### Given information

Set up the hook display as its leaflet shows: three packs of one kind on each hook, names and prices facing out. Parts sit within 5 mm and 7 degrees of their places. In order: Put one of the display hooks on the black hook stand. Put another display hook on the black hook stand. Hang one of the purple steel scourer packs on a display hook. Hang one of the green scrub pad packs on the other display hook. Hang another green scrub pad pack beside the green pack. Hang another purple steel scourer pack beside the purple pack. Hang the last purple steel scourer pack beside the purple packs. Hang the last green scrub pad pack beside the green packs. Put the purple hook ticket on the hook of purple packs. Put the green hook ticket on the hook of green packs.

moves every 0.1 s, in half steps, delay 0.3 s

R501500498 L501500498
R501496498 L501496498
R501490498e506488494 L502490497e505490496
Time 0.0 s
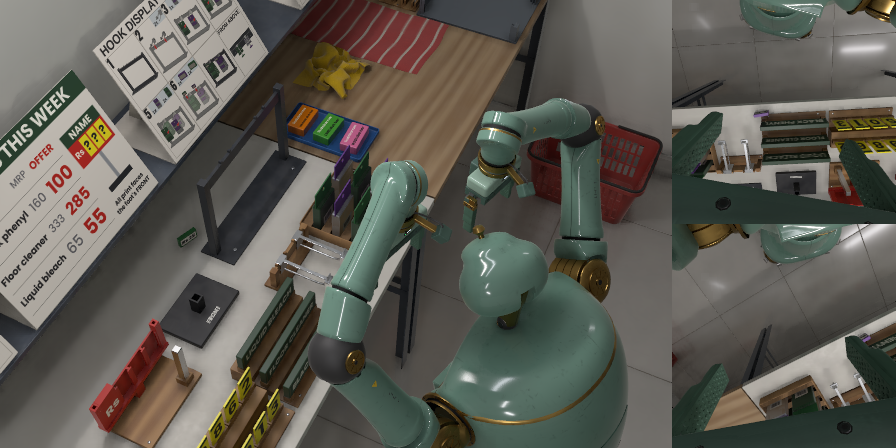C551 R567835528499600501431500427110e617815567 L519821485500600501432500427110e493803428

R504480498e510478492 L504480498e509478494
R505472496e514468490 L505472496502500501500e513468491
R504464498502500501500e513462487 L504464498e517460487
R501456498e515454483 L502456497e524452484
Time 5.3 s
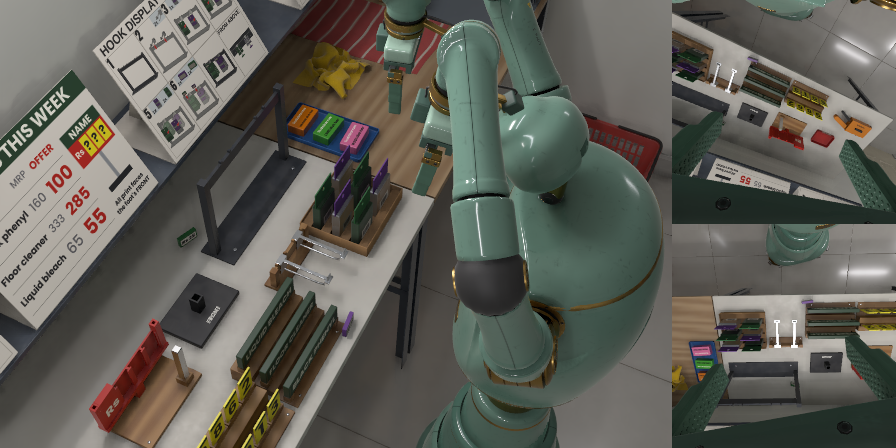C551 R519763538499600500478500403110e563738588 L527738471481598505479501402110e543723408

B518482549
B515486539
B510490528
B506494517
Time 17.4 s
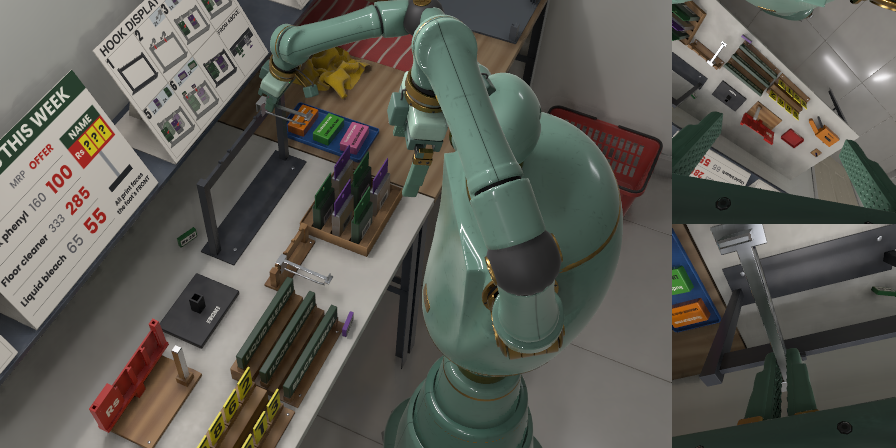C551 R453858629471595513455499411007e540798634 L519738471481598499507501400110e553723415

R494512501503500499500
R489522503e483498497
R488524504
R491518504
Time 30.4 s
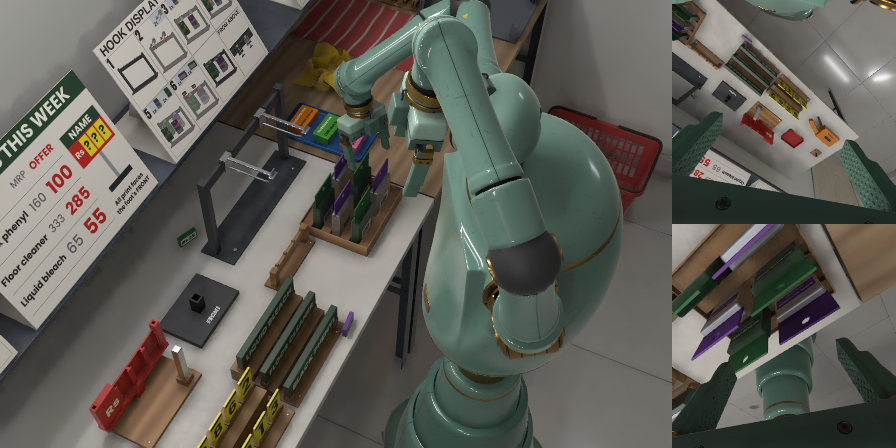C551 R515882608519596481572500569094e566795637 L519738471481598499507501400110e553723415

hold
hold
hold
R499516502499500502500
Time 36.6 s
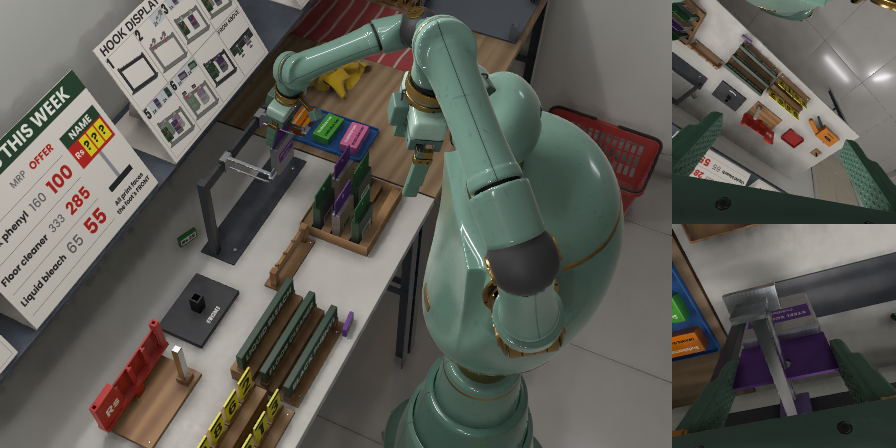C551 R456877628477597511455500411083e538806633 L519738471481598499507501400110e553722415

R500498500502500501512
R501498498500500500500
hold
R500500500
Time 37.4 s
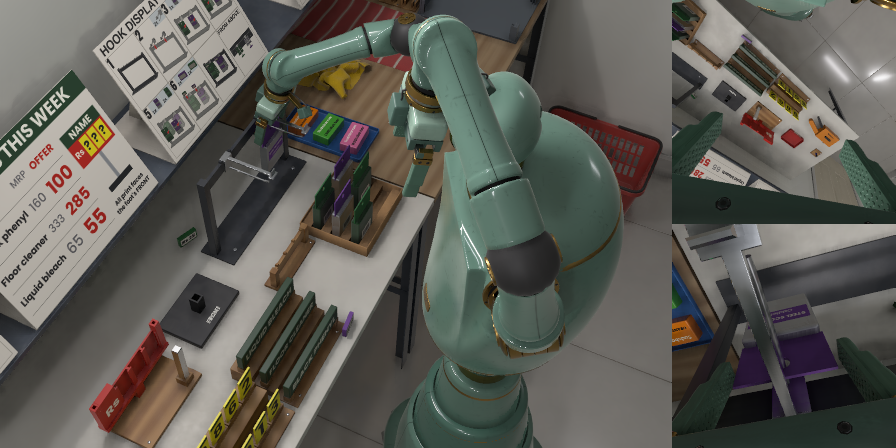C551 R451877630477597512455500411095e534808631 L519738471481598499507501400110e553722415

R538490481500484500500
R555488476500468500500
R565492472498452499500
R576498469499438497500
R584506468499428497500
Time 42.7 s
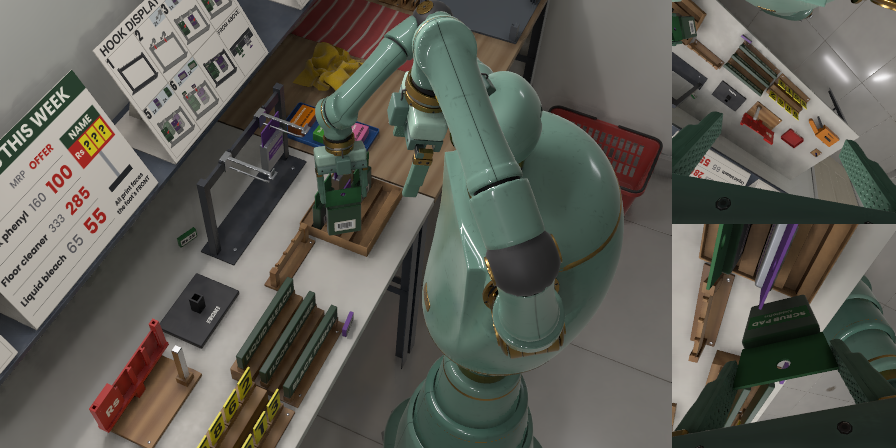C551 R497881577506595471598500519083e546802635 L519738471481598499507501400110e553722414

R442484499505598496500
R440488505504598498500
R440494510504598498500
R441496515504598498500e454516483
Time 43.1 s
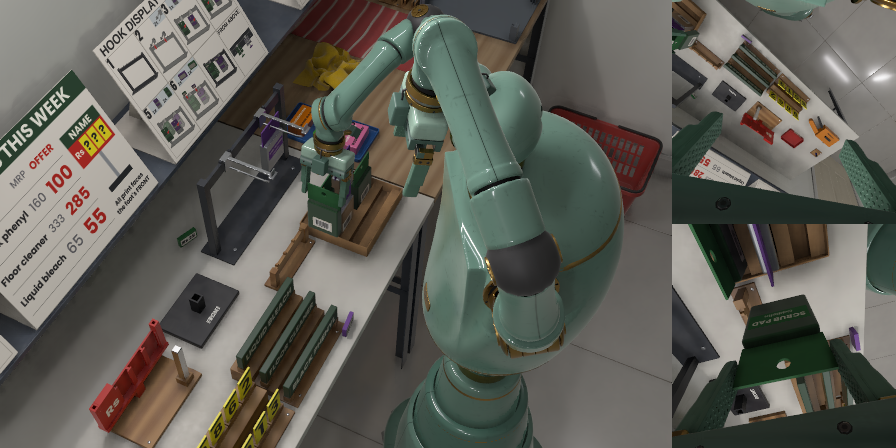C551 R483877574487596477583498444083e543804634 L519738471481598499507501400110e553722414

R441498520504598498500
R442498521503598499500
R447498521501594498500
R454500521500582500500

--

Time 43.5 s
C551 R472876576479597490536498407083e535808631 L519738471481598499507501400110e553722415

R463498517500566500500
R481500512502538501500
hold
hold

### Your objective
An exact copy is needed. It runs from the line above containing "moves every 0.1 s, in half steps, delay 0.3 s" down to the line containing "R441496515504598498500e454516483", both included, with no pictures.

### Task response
moves every 0.1 s, in half steps, delay 0.3 s

R501500498 L501500498
R501496498 L501496498
R501490498e506488494 L502490497e505490496
Time 0.0 s
C551 R567835528499600501431500427110e617815567 L519821485500600501432500427110e493803428

R504480498e510478492 L504480498e509478494
R505472496e514468490 L505472496502500501500e513468491
R504464498502500501500e513462487 L504464498e517460487
R501456498e515454483 L502456497e524452484
Time 5.3 s
C551 R519763538499600500478500403110e563738588 L527738471481598505479501402110e543723408

B518482549
B515486539
B510490528
B506494517
Time 17.4 s
C551 R453858629471595513455499411007e540798634 L519738471481598499507501400110e553723415

R494512501503500499500
R489522503e483498497
R488524504
R491518504
Time 30.4 s
C551 R515882608519596481572500569094e566795637 L519738471481598499507501400110e553723415

hold
hold
hold
R499516502499500502500
Time 36.6 s
C551 R456877628477597511455500411083e538806633 L519738471481598499507501400110e553722415

R500498500502500501512
R501498498500500500500
hold
R500500500
Time 37.4 s
C551 R451877630477597512455500411095e534808631 L519738471481598499507501400110e553722415

R538490481500484500500
R555488476500468500500
R565492472498452499500
R576498469499438497500
R584506468499428497500
Time 42.7 s
C551 R497881577506595471598500519083e546802635 L519738471481598499507501400110e553722414

R442484499505598496500
R440488505504598498500
R440494510504598498500
R441496515504598498500e454516483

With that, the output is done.